Recently, she collaborated with the fashion brand Bottega Veneta and made three songs, pairing music to a room designed by architect Kengo Kuma at the V&A Dundee museum in Scotland. And now, she’s on a new tour, which will premiere on Sunday, September 17, in Santiago de Compostela, within the program of Galicia’s WOS Festival. It has the support of the British Film Institute and the Japan Foundation.
In her show, Takada plays music to accompany footage from old Japanese films. She’ll be taking this experimental concept across Europe. “I was wondering what the difference is between people who lived a hundred years ago and today. I think the answer is ‘nothing.’ There’s some evidence of this – we can see it in these movies. I’m interested in reflecting on how the past and the future always coexist,” she explains.

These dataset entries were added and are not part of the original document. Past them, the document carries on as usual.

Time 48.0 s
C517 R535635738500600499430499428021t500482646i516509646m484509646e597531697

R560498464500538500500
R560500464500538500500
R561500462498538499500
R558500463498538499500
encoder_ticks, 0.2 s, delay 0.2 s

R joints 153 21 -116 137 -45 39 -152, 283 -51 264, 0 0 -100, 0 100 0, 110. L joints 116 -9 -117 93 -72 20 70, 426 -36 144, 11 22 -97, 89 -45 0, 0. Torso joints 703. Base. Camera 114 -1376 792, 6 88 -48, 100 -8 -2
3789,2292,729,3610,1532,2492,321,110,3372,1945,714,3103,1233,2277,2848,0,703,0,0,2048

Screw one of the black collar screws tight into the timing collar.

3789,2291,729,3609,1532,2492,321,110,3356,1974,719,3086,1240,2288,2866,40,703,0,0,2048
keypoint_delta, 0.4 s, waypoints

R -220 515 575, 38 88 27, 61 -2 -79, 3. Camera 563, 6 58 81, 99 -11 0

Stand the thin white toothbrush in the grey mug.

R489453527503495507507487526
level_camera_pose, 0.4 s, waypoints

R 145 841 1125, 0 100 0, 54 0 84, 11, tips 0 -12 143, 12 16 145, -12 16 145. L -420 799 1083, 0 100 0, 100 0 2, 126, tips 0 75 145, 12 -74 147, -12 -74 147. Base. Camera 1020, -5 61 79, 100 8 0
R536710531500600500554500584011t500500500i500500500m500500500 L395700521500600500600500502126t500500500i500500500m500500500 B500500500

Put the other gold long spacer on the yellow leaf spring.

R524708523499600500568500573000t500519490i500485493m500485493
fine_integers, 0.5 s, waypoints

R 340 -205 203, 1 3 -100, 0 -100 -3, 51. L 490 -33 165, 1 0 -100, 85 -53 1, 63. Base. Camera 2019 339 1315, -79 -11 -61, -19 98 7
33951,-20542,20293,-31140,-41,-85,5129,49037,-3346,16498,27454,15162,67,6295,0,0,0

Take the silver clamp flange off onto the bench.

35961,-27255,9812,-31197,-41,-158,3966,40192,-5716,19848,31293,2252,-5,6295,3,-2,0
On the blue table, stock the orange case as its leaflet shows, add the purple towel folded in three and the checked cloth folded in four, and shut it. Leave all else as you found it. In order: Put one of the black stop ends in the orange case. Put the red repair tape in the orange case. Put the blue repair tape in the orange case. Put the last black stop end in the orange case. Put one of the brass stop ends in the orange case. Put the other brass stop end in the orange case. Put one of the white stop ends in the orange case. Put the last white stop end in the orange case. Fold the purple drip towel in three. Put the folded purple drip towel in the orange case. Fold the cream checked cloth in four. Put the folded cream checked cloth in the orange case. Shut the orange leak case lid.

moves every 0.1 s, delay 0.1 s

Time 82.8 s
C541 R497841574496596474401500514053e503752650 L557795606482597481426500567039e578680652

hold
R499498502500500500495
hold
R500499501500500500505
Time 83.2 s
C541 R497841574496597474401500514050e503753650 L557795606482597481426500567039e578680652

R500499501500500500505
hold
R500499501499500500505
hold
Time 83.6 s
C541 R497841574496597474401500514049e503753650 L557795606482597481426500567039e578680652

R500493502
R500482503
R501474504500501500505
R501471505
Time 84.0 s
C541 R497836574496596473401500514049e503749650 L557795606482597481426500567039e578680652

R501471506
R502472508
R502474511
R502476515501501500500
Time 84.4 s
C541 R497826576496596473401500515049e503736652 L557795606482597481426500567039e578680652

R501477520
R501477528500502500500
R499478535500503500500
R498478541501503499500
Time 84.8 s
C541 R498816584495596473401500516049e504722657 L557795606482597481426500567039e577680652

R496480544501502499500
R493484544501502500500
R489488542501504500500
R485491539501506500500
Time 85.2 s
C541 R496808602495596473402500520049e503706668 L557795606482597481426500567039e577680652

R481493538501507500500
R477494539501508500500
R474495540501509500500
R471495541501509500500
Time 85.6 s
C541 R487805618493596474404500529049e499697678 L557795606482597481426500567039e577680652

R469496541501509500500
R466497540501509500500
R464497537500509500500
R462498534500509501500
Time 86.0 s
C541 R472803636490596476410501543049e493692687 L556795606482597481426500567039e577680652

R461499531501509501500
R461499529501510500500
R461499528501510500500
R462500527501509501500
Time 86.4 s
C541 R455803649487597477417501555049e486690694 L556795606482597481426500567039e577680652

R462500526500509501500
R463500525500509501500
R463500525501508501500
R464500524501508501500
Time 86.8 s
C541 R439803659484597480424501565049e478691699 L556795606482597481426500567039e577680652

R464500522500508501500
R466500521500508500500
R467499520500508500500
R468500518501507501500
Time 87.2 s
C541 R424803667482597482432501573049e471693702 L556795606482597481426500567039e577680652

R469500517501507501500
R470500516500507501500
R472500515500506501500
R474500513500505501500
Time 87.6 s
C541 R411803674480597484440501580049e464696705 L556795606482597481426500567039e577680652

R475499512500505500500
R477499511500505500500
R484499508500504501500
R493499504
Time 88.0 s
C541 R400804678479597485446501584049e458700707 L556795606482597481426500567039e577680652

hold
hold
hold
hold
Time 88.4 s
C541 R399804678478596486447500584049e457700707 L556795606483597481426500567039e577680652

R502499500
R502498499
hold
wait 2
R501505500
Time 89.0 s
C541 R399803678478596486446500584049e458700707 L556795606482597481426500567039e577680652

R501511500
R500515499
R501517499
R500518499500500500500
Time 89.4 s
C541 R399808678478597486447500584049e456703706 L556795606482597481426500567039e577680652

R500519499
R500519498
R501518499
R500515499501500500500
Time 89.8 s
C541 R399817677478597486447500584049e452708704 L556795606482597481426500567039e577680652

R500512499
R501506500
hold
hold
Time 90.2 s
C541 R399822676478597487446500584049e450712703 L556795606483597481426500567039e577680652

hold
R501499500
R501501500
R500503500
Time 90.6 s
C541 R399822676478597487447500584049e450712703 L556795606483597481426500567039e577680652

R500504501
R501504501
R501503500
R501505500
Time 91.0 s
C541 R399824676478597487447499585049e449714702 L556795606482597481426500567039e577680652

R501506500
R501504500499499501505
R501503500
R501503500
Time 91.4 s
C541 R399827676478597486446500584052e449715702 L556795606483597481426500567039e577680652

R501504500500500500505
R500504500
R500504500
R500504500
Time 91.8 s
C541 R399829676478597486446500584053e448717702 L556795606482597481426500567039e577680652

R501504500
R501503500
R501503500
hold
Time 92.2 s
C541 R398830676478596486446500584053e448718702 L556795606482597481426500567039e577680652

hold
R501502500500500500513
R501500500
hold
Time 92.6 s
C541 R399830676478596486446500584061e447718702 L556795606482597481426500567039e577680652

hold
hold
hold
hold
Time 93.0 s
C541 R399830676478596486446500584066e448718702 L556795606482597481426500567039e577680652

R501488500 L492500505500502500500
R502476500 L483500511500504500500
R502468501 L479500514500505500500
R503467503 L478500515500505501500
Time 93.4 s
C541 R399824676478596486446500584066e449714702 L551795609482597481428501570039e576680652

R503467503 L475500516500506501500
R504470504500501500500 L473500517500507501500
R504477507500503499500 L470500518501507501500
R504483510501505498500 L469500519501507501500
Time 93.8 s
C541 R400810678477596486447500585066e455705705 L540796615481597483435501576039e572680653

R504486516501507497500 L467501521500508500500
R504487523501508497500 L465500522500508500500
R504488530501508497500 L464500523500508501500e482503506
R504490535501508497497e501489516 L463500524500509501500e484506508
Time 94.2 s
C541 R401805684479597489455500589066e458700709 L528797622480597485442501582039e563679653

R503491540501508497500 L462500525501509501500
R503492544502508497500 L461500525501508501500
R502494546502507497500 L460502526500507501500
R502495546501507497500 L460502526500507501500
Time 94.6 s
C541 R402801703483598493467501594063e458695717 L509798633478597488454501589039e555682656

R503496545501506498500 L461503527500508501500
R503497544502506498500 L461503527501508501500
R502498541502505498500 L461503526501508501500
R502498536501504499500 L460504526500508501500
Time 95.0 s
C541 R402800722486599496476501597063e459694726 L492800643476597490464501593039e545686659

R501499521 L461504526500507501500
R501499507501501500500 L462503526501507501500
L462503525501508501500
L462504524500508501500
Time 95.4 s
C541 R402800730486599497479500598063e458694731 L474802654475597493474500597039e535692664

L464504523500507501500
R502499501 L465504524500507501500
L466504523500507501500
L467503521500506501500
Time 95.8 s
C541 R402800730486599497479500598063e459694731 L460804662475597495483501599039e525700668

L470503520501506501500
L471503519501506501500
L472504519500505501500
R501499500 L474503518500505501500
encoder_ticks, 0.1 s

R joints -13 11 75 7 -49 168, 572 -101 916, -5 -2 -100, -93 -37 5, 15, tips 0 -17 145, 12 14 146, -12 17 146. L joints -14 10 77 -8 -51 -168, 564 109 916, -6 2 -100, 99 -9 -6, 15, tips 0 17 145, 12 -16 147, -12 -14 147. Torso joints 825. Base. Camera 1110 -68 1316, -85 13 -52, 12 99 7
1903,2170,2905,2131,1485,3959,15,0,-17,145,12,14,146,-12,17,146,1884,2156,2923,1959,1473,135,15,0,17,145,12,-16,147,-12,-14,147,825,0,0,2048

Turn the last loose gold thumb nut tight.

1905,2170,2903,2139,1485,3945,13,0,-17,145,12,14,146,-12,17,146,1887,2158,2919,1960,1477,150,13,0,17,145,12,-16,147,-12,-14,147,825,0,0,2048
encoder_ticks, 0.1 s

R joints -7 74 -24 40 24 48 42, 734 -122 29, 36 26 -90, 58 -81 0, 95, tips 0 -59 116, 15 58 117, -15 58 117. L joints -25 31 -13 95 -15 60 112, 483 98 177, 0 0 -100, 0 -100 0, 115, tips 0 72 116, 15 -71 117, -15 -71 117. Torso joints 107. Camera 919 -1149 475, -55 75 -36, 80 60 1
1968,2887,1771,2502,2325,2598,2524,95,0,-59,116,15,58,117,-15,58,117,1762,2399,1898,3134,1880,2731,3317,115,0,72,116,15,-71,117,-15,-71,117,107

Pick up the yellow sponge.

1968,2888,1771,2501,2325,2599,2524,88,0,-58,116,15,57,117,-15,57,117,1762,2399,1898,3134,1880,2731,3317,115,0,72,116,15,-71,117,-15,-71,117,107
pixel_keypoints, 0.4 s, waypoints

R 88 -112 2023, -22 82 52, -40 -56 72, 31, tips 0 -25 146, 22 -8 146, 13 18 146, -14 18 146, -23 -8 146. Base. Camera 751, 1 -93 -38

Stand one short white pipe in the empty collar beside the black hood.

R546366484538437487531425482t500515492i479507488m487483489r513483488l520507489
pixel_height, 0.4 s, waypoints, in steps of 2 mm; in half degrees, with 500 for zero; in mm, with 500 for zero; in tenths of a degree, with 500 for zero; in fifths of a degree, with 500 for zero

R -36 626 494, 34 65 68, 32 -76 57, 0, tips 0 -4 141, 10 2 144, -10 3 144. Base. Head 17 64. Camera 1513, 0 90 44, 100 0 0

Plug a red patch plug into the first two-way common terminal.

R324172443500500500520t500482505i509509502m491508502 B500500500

When asked what her present is like, Takada says that it consists of “making music and going for walks” with her 100-year-old mother. “We don’t see many older people in music… we forget that the brain is deep and there are always new possibilities. That’s the best thing about getting older: new discoveries.” And the worst thing? “Memory, which becomes fragile.”
More depth, but less endurance. Just like in the world on the other side of the mirror, where Alice discovered that everything happens the other way around.